Build questions: Can I get this with 3-4 interfaces?

pf123user

I want this machine but with three or four interfaces because I have dual WANs. I like the look and size of the machine. It's perfect for what I am looking for in every way except it only has two interfaces.

Can anyone suggest something similar with either three or four interfaces? I have a target budget of about $200 which falls in line with the device listed in the 2014 thread. It's a home/home office which is why I say that the look and size of the machine is ideal.

From the perfect pfsense box 2014 thread:
https://forum.pfsense.org/index.php?topic=75415.msg411602#msg411602

Shonky

Based on my recent experience, you won't in that form factor or CPU and definitely not for that price.
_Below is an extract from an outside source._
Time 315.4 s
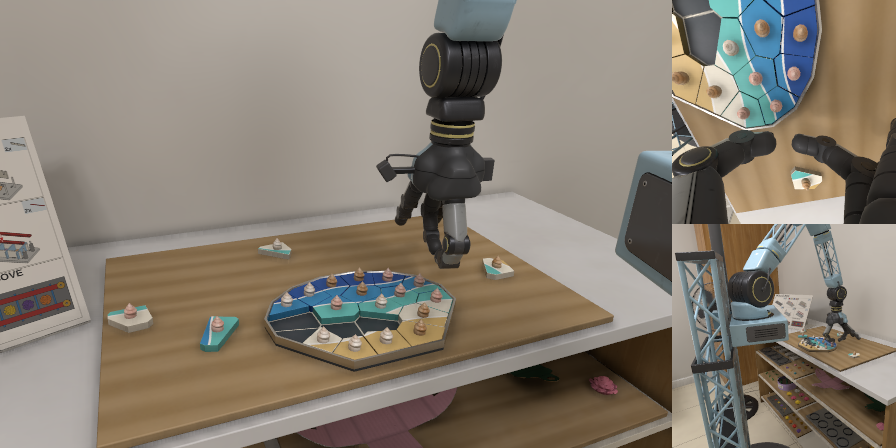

There are a bunch Atom D2550 type systems with 4-5 Realtek NICs (usually) but not a Celeron 1037U and not in the that form factor. e.g.
http://www.aliexpress.com/store/product/mini-pc-box-Barebone-MINI-ITX-Server-with-fan-Intel-Atom-D2550-1-86Ghz-CPU-4/800900_1845362534.html

But also with Intel NICs
http://www.aliexpress.com/store/product/firewall-server-with-atom-D2550-1-86G-4-intel-PCI-E-1000M-82583v-Lan-support-Panabit/800900_1795849569.html

With Intel but rack mount:
http://www.aliexpress.com/store/product/storage-server-1U-Network-Firewall-support-ROS-RouterOS-Mikrotik-PFSense-Panabit-Wayos-c1037u-6-Gigabit-LAN/800900_1796145507.html

6 port but rack mount.
http://www.aliexpress.com/item/Intel-Celeron-1037U-Industrial-1U-Rack-Server/32319754406.html?spm=2114.32010308.4.166.VOxIKb

$350 for a Netgate unit?
http://store.netgate.com/ADI/RCC-VE-2440.aspx

pf123user

The device I posted a photo of is about $150 shipped. It's barebones so add in the extras and it falls between $200-$250 all-in, maybe $300 max if I push it. I already own the RAM and wireless card so it would cost me about $200.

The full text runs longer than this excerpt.